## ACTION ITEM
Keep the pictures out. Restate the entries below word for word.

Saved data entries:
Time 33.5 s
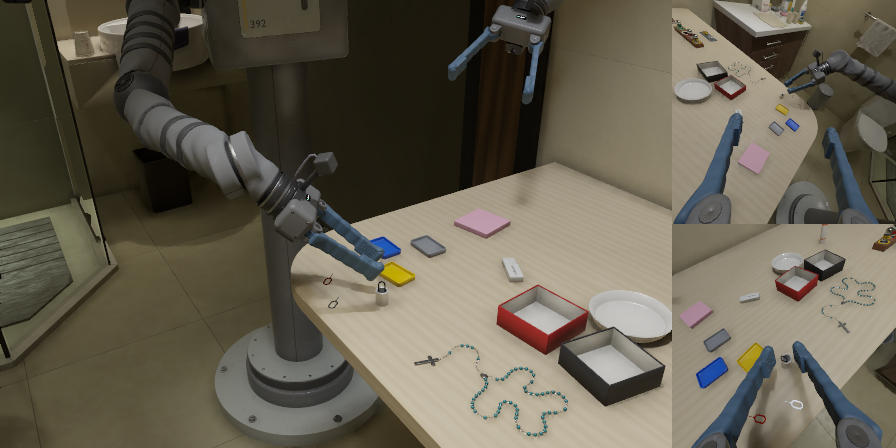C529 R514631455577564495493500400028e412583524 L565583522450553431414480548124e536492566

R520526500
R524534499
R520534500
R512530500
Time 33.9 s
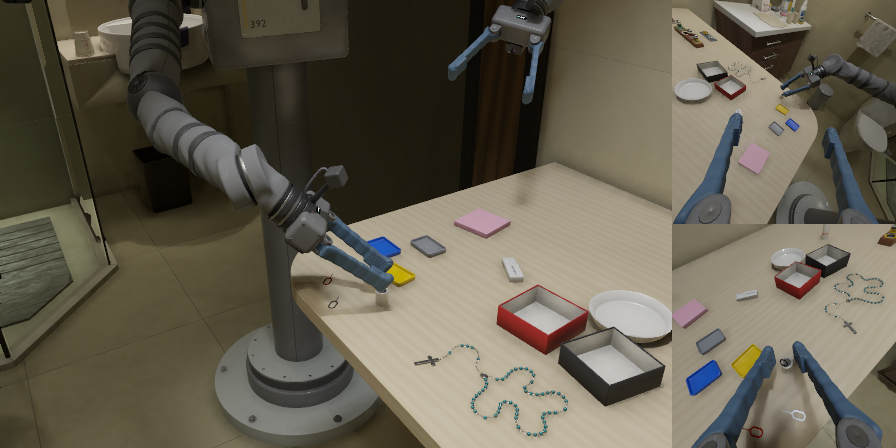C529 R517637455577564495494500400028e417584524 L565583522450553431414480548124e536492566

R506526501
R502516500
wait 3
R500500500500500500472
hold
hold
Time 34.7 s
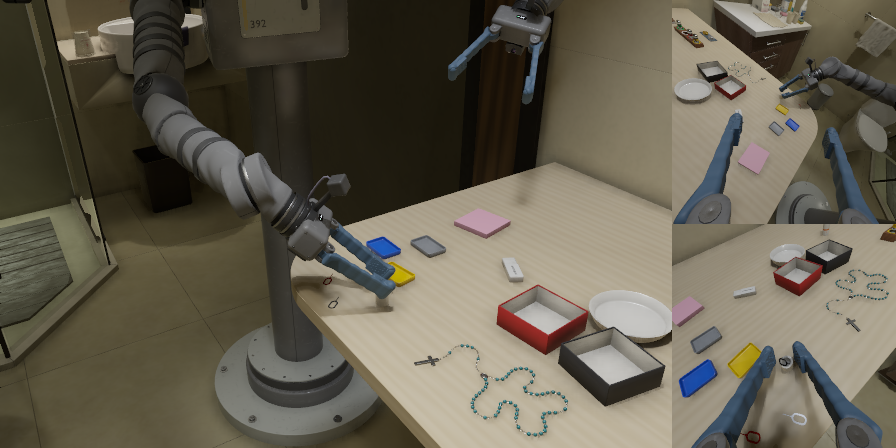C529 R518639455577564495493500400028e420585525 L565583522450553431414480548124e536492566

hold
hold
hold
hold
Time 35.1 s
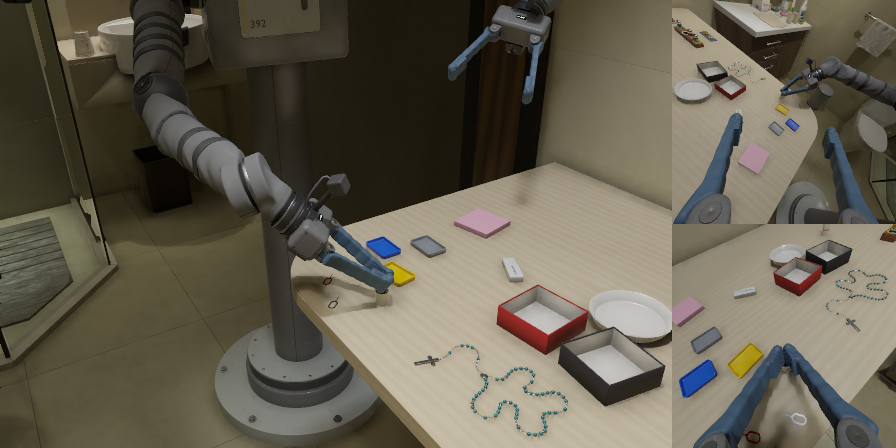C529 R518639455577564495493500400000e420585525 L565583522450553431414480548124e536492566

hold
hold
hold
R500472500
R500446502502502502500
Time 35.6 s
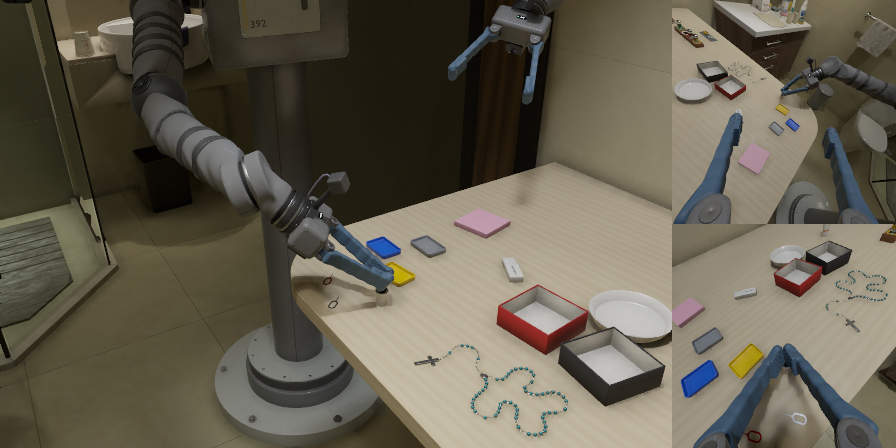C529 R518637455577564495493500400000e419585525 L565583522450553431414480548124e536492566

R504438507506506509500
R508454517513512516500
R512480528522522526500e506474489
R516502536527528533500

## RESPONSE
Time 33.5 s
C529 R514631455577564495493500400028e412583524 L565583522450553431414480548124e536492566

R520526500
R524534499
R520534500
R512530500
Time 33.9 s
C529 R517637455577564495494500400028e417584524 L565583522450553431414480548124e536492566

R506526501
R502516500
wait 3
R500500500500500500472
hold
hold
Time 34.7 s
C529 R518639455577564495493500400028e420585525 L565583522450553431414480548124e536492566

hold
hold
hold
hold
Time 35.1 s
C529 R518639455577564495493500400000e420585525 L565583522450553431414480548124e536492566

hold
hold
hold
R500472500
R500446502502502502500
Time 35.6 s
C529 R518637455577564495493500400000e419585525 L565583522450553431414480548124e536492566

R504438507506506509500
R508454517513512516500
R512480528522522526500e506474489
R516502536527528533500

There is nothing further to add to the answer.